Der Beschwerde zuwider war schließlich der Zustand des Angeklagten auf Grund von Alkohol- und Tablettenkonsum vor der Tat nicht erörterungsbedürftig, da sich Wolf Dieter M***** gar nicht mit einer die Zurechnungsfähigkeit ausschließenden Beeinträchtigung zur Tatzeit verantwortete, wofür auch sonstige Anhaltspunkte aus dem Akteninhalt fehlen. Selbst die von der Rechtsmittelschrift aus dem Gesamtzusammenhang herausgelöste Passage der Aussage des Zeugen Michael S*****, der im übrigen der Schöffensenat nicht gefolgt ist (US 5), bietet beim Gebot zu gedrängter Darstellung der wesentlichen Urteilsgründe (§ 270 Abs 2 Z 5 StPO) keinen Anlaß, auf dieses Detail ausdrücklich einzugehen.
Insoweit der Beschwerdeführer "Zweifel an der Glaubwürdigkeit" des Zeugen Paul M***** durch (behauptete) Widersprüche seiner Angaben vor der Polizei und vor Gericht zu erwecken trachtet, gesteht er schon nach der Diktion selbst ein, daß er lediglich neuerlich auf die Erschütterung der vom Erstgericht zuerkannten Beweiskraft dieser Aussage abzielt, was aber als Akt der Beweiswürdigung jeder Anfechtung entzogen ist (vgl Mayerhofer StPO4 § 270 E 135).
Gleiches gilt auch für die in der Tatsachenrüge (Z 5 a) vorgebrachten "erheblichen Bedenken" gegen die Glaubwürdigkeit des genannten Zeugen, da der zitierte Nichtigkeitsgrund nicht der Bekämpfung der von den Tatrichtern gewonnenen Überzeugung bei der Beurteilung einzelner Beweismittel nach Art einer Schuldberufung dient (Mayerhofer StPO4 § 281 Z 5 a E 3, 4).
Die übrigen Beschwerdeausführungen zu diesem Nichtigkeitsgrund, die bloß verschiedene, isoliert betrachtete Details sowie spekulative Überlegungen darstellen, lassen keine Zweifel an der Richtigkeit der dem Ausspruch über die Schuld zugrunde gelegten entscheidenden Tatsachen aufkommen.
Soweit der Beschwerdeführer in der Rechtsrüge (Z 9 lit b) neuerlich fehlende Feststellungen über seine Zurechnungsfähigkeit zum Tatzeitpunkt bemängelt, ist er - was die Tatsachenebene anlangt - auf die diesbezügliche Erledigung der Mängelrüge zu verweisen.
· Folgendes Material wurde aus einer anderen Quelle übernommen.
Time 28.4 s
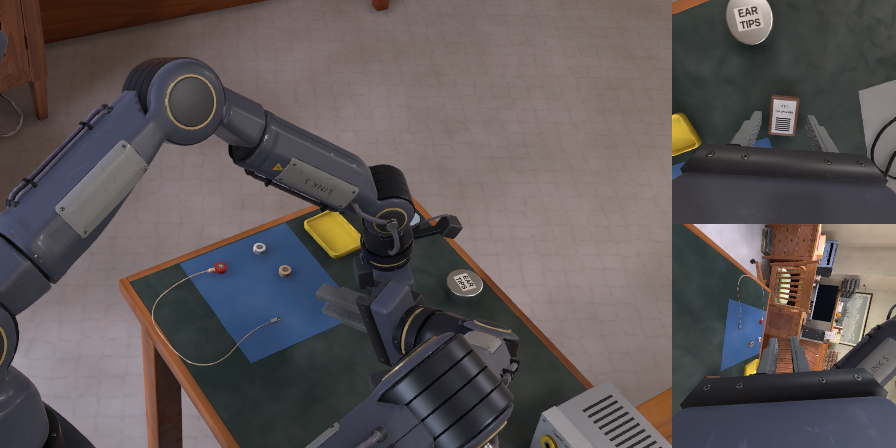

Die Beschwerde verfehlt aber die prozeßordnungsgemäße Ausrichtung, indem sie die (vermeintlich) rechtsirrige Unterlassung der begehrten Konstatierung nicht auf der Basis des gesamten Urteilssachverhaltes nachweist.
Letztlich wird mit dem Vorbringen (Z 11), das Erstgericht sei nicht auf die Möglichkeit einer bedingten oder teilbedingten Strafnachsicht nach §§ 43 bzw 43 a StGB eingegangen, nicht der angezogene Nichtigkeitsgrund (siehe Foregger/Kodek StPO7 S 434), sondern inhaltlich ein Berufungsgrund geltend gemacht.
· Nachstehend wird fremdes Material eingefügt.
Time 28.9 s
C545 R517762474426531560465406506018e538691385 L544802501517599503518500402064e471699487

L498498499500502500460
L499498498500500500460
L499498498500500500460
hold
Die Nichtigkeitsbeschwerde war daher teils als nicht dem Gesetz gemäß ausgeführt, teils als offenbar unbegründet bereits bei der nichtöffentlichen Beratung zurückzuweisen (§ 285 d StPO), woraus die Zuständigkeit des Oberlandesgerichtes Wien zur Entscheidung über die Berufung und die Beschwerde folgt (§ 285 i StPO).
Der Kostenausspruch beruht auf § 390 a Abs 1 StPO.